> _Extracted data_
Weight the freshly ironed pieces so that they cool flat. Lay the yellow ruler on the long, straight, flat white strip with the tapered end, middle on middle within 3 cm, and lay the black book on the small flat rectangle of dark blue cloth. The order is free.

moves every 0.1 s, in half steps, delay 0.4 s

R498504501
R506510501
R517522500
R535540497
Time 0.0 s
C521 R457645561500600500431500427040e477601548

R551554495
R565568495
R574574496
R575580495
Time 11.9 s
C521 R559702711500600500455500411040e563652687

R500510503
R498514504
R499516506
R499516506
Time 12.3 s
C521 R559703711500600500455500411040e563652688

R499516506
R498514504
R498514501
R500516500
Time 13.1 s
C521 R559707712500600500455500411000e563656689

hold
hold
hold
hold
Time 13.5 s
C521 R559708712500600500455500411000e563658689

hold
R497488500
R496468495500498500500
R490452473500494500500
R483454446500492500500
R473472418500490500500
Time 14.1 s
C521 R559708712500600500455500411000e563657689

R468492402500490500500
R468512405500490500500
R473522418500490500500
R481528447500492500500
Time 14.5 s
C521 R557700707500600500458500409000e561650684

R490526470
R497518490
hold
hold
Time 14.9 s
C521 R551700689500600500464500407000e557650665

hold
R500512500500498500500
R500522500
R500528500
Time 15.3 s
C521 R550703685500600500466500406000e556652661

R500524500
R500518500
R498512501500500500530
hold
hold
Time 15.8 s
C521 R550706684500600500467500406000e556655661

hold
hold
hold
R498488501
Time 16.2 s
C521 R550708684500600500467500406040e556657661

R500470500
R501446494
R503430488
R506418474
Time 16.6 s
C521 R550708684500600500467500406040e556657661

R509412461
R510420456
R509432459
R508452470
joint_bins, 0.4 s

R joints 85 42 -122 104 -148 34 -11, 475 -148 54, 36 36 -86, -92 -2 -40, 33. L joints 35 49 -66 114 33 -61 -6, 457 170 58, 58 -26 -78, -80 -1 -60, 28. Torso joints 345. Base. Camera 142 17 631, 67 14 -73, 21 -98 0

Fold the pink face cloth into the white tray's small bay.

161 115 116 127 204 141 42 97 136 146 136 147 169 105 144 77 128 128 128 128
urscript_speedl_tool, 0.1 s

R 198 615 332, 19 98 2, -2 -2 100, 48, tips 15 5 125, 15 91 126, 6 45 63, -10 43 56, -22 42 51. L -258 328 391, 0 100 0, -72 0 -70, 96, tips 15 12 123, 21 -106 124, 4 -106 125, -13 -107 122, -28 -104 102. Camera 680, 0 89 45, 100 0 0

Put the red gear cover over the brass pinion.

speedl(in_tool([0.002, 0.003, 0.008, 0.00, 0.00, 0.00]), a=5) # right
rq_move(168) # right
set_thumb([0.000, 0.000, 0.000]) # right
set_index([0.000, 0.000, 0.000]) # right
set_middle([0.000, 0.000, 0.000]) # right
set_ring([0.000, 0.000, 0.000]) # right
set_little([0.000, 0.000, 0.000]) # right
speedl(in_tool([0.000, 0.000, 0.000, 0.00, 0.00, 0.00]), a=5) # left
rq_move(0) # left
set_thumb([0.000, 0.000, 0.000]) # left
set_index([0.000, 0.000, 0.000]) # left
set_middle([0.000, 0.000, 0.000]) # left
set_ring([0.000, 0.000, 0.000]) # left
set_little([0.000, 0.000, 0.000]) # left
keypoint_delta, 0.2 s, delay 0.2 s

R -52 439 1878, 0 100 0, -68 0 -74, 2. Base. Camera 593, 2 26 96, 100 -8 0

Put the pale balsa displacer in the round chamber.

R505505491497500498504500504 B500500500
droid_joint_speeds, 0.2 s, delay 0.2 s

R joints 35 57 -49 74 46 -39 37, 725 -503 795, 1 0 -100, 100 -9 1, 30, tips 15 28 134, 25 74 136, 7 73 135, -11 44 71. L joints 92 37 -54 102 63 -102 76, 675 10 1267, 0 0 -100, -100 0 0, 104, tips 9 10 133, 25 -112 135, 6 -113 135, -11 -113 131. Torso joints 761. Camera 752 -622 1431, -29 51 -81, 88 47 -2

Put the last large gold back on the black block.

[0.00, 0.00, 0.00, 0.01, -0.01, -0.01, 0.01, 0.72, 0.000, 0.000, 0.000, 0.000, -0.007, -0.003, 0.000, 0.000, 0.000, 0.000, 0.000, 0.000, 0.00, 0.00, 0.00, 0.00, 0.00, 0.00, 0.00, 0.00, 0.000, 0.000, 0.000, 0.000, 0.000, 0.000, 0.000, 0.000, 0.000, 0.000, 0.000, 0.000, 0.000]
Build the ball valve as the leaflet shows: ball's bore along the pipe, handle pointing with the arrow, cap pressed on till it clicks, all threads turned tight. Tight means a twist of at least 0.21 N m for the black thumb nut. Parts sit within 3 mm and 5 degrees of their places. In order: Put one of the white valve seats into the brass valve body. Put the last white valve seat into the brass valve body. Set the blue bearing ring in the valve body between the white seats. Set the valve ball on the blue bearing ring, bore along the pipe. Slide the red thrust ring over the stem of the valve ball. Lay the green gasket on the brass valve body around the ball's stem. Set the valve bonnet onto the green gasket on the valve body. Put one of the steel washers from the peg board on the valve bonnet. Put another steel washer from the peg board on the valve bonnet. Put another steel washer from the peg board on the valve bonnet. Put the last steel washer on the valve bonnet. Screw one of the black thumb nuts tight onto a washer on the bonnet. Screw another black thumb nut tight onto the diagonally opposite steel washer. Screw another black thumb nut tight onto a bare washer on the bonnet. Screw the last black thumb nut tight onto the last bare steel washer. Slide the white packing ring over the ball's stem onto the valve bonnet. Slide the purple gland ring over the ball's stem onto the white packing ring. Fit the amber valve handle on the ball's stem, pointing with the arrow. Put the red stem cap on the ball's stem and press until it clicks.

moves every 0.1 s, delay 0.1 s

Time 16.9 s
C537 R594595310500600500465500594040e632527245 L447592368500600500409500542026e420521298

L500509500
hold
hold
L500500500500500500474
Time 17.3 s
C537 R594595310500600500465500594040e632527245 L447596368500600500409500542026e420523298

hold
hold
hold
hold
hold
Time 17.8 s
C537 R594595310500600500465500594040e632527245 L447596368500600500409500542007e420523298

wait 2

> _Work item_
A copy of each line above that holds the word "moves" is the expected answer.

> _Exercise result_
moves every 0.1 s, in half steps, delay 0.4 s
moves every 0.1 s, delay 0.1 s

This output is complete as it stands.